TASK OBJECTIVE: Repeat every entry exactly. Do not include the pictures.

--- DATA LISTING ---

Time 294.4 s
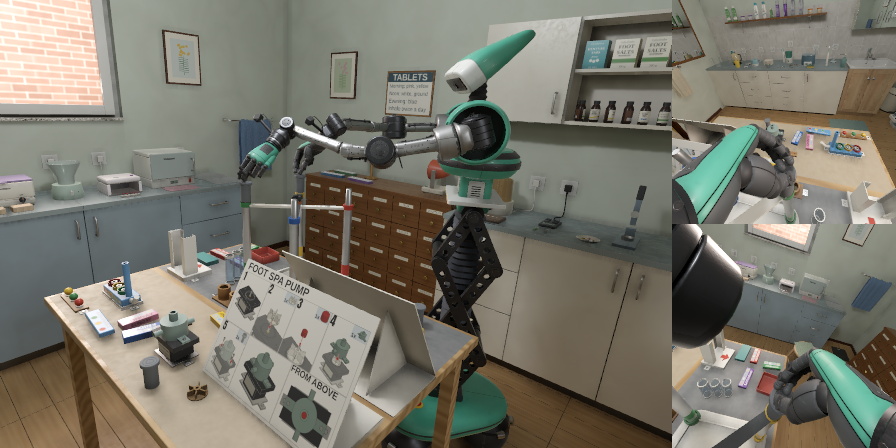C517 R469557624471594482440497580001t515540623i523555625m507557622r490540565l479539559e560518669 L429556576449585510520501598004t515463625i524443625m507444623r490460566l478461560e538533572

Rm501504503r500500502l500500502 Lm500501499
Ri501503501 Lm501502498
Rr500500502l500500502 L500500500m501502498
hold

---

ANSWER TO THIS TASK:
Time 294.4 s
C517 R469557624471594482440497580001t515540623i523555625m507557622r490540565l479539559e560518669 L429556576449585510520501598004t515463625i524443625m507444623r490460566l478461560e538533572

Rm501504503r500500502l500500502 Lm500501499
Ri501503501 Lm501502498
Rr500500502l500500502 L500500500m501502498
hold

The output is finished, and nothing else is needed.